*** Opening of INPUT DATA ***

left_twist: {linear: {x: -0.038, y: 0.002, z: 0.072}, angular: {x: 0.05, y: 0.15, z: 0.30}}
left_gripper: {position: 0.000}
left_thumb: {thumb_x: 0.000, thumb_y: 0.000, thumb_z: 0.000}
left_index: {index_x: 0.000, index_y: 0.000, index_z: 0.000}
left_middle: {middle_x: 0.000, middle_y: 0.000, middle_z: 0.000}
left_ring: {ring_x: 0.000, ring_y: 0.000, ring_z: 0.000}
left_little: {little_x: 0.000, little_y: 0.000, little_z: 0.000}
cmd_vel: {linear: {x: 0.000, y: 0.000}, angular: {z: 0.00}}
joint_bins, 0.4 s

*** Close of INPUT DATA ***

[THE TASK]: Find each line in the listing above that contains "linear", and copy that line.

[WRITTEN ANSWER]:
left_twist: {linear: {x: -0.038, y: 0.002, z: 0.072}, angular: {x: 0.05, y: 0.15, z: 0.30}}
cmd_vel: {linear: {x: 0.000, y: 0.000}, angular: {z: 0.00}}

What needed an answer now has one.